Whit was staring over Bone’s shoulder. His eyes were on the ruins of the old building on the far side of the square. As he watched, a dark-colored Lada bumped up off the street and onto an empty patch of ground. “The car just pulled in,” Whit said, his voice low.
“Excellent,” said Bone, smiling pleasantly. He slid out of the booth and bent down to pick up the sports bag. “Care to join me?”
“No. I don’t think so,” said Whit.
“I thought not,” said Bone. “Ta-ta then. I’ll give you a ring when it’s all over, shall I?”
“Yes,” said Whit, suddenly feeling unaccountably ashamed of himself. “Please.”

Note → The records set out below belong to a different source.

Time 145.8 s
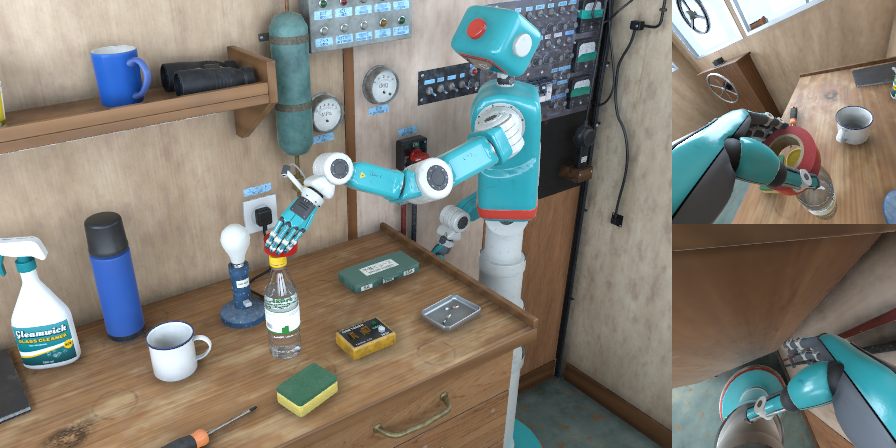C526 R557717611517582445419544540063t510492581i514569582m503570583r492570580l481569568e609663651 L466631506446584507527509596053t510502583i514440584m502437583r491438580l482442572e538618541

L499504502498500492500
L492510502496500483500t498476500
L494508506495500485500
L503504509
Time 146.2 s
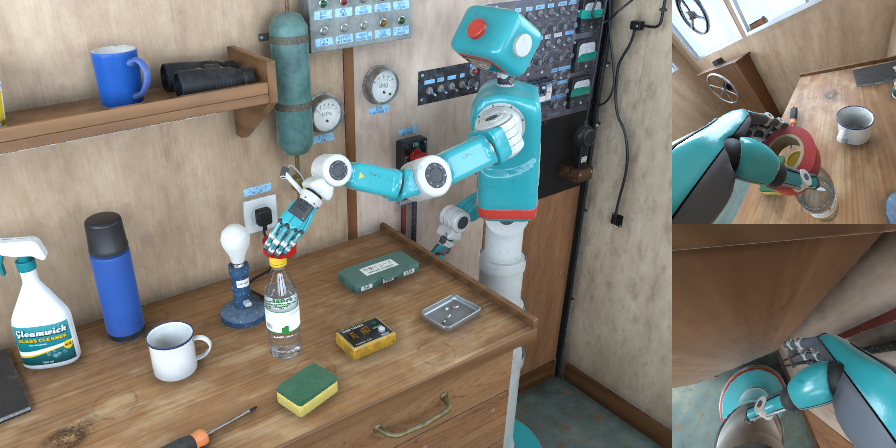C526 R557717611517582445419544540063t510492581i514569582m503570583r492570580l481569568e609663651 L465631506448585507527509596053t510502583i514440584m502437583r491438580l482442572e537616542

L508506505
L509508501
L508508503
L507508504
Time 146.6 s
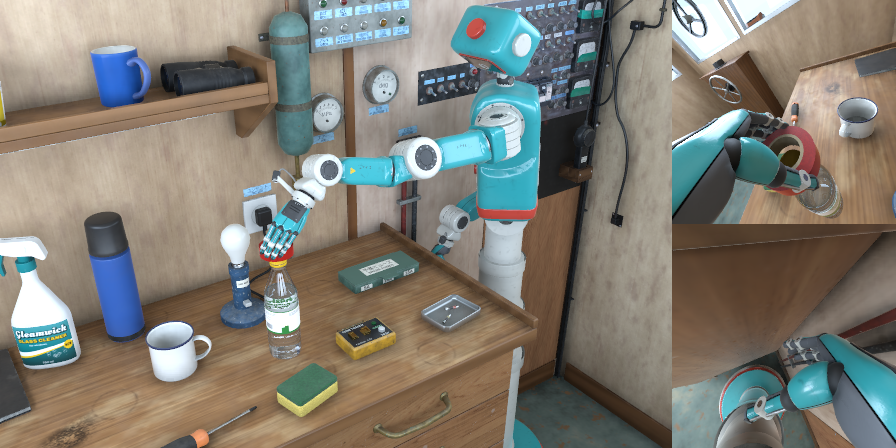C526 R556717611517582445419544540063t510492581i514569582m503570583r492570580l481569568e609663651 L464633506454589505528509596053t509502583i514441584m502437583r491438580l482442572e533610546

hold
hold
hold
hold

“No bother,” said Bone. “No bother at all.”
31
“His name was Count Peter Aleks
eyevich Pahlen, and the princess who spent her summers in the palace next door was named Caroline of Hesse-Darmstadt,” said Father Ivanov as they climbed down the rusty iron rungs of the ladder. “The tunnel facilitated their affair and kept them from being discovered by the princess’s husband. Not a nice man, by all accounts.”
Above them Genrikhovich slid the paving stone over the opening. The only light now came from the big flashlight Ivanov was carrying in his free hand as they went down the ladder.

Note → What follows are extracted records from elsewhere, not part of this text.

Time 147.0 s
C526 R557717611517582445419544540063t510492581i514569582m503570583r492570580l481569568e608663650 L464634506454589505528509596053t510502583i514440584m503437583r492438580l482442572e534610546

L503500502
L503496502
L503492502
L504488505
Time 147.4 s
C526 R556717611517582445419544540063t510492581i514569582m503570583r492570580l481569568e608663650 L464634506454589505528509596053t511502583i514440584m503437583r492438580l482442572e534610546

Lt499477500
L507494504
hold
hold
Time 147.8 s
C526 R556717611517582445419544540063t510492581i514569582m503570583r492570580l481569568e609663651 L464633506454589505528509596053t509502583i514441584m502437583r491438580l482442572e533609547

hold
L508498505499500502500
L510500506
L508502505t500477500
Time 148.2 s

“Is any of this important?” Holliday asked, directly above the priest.
“Not really.”
“Then let’s forget about them; I’ve got enough Russian names floating around in my head.”
“I thought you were a historian,” answered Ivanov.
“I am,” said Holliday. “But not a historian of everything.”
They reached the bottom of the ladder. Eddie came down the ladder next, followed by Genrikhovich. Ivanov turned on several large portable lanterns and the chamber was flooded with light. Holliday found himself in a low-ceilinged room a little larger than a jail cell. At the far end of the oversize cell there was a very narrow arched brick passageway. The smell emanating from beyond the archway was indescribably foul.
In the chamber there was a bench with a box of leather workman’s utility belts, each equipped with a large climber’s hammer, coiled rope and a short pry bar. A pile of hip waders stood in one corner, and spikes in a brick wall were hung with a number of Tyvek biological suits, complete with hoods. Each suit had a half-mask respirator with it.
There was a box of hard hats fitted with miner’s lamps in a rotting cardboard box on the floor beneath the bench, and several folding spades and small pickaxes.
“You seem well equipped,” commented Holliday.